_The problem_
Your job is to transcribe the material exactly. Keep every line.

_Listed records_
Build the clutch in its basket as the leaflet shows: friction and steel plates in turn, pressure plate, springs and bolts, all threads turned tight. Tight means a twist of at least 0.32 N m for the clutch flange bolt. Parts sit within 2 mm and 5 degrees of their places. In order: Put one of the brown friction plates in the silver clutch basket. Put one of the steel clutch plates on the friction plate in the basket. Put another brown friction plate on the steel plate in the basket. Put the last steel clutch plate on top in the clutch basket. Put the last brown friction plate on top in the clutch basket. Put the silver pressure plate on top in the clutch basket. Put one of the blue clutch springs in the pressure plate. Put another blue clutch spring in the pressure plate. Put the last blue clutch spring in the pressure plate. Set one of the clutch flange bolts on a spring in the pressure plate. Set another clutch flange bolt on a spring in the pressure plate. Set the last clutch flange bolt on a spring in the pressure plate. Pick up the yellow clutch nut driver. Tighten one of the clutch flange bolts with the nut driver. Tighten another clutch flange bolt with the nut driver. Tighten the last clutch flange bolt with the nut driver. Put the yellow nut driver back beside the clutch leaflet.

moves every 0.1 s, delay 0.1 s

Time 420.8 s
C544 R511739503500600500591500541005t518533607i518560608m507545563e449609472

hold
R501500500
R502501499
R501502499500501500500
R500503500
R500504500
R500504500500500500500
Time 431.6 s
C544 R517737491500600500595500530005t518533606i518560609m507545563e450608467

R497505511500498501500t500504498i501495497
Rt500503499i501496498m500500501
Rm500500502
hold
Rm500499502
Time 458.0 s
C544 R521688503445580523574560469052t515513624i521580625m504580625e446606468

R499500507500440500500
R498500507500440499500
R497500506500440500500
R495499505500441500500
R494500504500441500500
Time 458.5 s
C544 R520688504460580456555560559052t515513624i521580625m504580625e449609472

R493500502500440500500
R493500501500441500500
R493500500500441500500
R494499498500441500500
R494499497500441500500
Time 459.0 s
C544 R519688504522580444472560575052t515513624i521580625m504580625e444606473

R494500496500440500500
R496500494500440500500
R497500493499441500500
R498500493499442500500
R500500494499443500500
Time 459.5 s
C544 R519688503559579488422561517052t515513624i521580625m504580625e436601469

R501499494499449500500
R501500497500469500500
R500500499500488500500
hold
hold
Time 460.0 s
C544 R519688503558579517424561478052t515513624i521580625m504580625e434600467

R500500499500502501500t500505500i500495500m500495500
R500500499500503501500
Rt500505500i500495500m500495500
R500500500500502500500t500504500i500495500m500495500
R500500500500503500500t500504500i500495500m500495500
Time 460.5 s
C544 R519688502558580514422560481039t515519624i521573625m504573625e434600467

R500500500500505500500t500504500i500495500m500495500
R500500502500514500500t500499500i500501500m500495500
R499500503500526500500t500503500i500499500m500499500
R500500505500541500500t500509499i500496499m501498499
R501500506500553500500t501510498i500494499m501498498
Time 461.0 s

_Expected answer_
Build the clutch in its basket as the leaflet shows: friction and steel plates in turn, pressure plate, springs and bolts, all threads turned tight. Tight means a twist of at least 0.32 N m for the clutch flange bolt. Parts sit within 2 mm and 5 degrees of their places. In order: Put one of the brown friction plates in the silver clutch basket. Put one of the steel clutch plates on the friction plate in the basket. Put another brown friction plate on the steel plate in the basket. Put the last steel clutch plate on top in the clutch basket. Put the last brown friction plate on top in the clutch basket. Put the silver pressure plate on top in the clutch basket. Put one of the blue clutch springs in the pressure plate. Put another blue clutch spring in the pressure plate. Put the last blue clutch spring in the pressure plate. Set one of the clutch flange bolts on a spring in the pressure plate. Set another clutch flange bolt on a spring in the pressure plate. Set the last clutch flange bolt on a spring in the pressure plate. Pick up the yellow clutch nut driver. Tighten one of the clutch flange bolts with the nut driver. Tighten another clutch flange bolt with the nut driver. Tighten the last clutch flange bolt with the nut driver. Put the yellow nut driver back beside the clutch leaflet.

moves every 0.1 s, delay 0.1 s

Time 420.8 s
C544 R511739503500600500591500541005t518533607i518560608m507545563e449609472

hold
R501500500
R502501499
R501502499500501500500
R500503500
R500504500
R500504500500500500500
Time 431.6 s
C544 R517737491500600500595500530005t518533606i518560609m507545563e450608467

R497505511500498501500t500504498i501495497
Rt500503499i501496498m500500501
Rm500500502
hold
Rm500499502
Time 458.0 s
C544 R521688503445580523574560469052t515513624i521580625m504580625e446606468

R499500507500440500500
R498500507500440499500
R497500506500440500500
R495499505500441500500
R494500504500441500500
Time 458.5 s
C544 R520688504460580456555560559052t515513624i521580625m504580625e449609472

R493500502500440500500
R493500501500441500500
R493500500500441500500
R494499498500441500500
R494499497500441500500
Time 459.0 s
C544 R519688504522580444472560575052t515513624i521580625m504580625e444606473

R494500496500440500500
R496500494500440500500
R497500493499441500500
R498500493499442500500
R500500494499443500500
Time 459.5 s
C544 R519688503559579488422561517052t515513624i521580625m504580625e436601469

R501499494499449500500
R501500497500469500500
R500500499500488500500
hold
hold
Time 460.0 s
C544 R519688503558579517424561478052t515513624i521580625m504580625e434600467

R500500499500502501500t500505500i500495500m500495500
R500500499500503501500
Rt500505500i500495500m500495500
R500500500500502500500t500504500i500495500m500495500
R500500500500503500500t500504500i500495500m500495500
Time 460.5 s
C544 R519688502558580514422560481039t515519624i521573625m504573625e434600467

R500500500500505500500t500504500i500495500m500495500
R500500502500514500500t500499500i500501500m500495500
R499500503500526500500t500503500i500499500m500499500
R500500505500541500500t500509499i500496499m501498499
R501500506500553500500t501510498i500494499m501498498
Time 461.0 s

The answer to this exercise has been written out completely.